Question about shallow copy in C++

To follow up on what @[don.neufeld.myopenid.com] said, it is not only a shallow copy, but it is either (take your pick) a memory leak or a dangling pointer.

// memory leak (note that the pointer is never deleted) class A { B *_b; public: A() : _b(new B) { } }; // dangling ptr (who deletes the instance?) class A { B *_b; public: A() ... (same as above) ~A() { delete _b; } }; 

To resolve this, there are several methods.

Always implement a copy constructor and operator= in classes that use raw memory pointers.

class A { B *_b; public: A() ... (same as above) ~A() ... A(const A &rhs) : _b(new B(rhs._b)) { } A &operator=(const A &rhs) { B *b=new B(rhs._b); delete _b; _b=b; return *this; }; 

Needless to say, this is a major pain and there are quite a few subtleties to get right. I'm not even totally sure I did it right here and I've done it a few times. Don't forget you have to copy all of the members - if you add some new ones later on, don't forget to add them in too!

Make the copy constructor and operator= private in your class. This is the "lock the door" solution. It is simple and effective, but sometimes over-protective.

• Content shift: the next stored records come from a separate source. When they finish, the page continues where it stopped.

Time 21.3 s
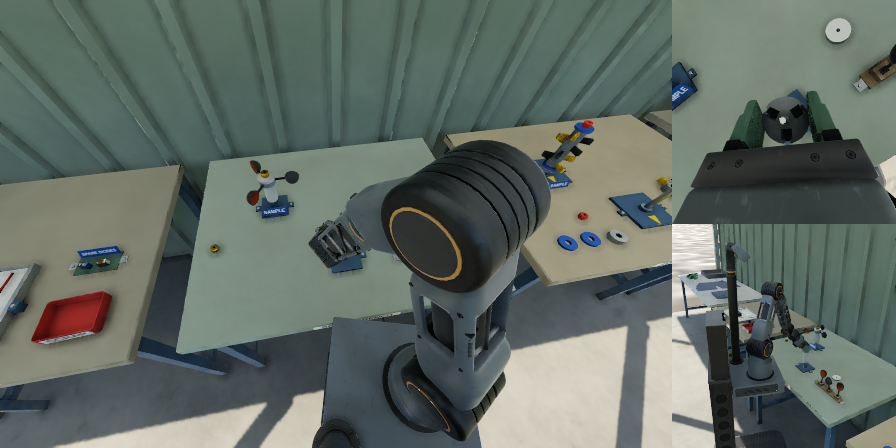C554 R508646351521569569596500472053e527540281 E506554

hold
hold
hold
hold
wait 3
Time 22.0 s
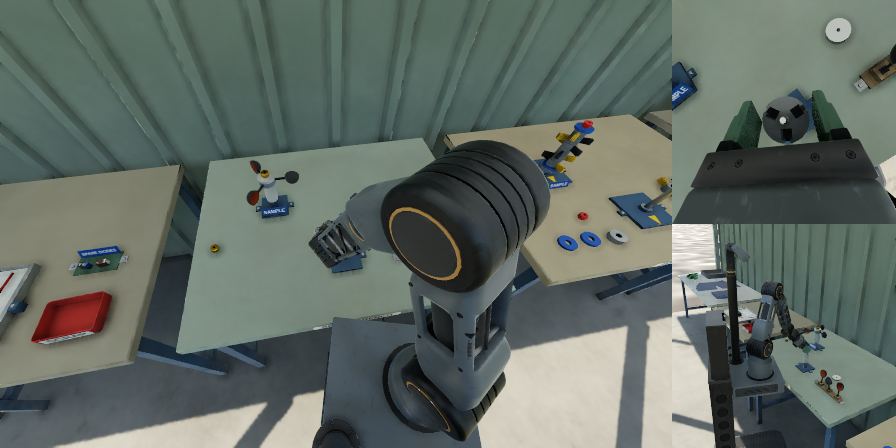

class A : public boost::noncopyable { ... }; 

Never use raw pointers. This is simple and effective. There are lots of options here:

• Use string classes instead of raw char pointers
• Use std::auto_ptr, boost::shared_ptr, boost::scoped_ptr etc

Example:

// uses shared_ptr - note that you don't need a copy constructor or op= - // shared_ptr uses reference counting so the _b instance is shared and only // deleted when the last reference is gone - admire the simplicity! // it is almost exactly the same as the "memory leak" version, but there is no leak class A { boost::shared_ptr<B> _b; public: A() : _b(new B) { } };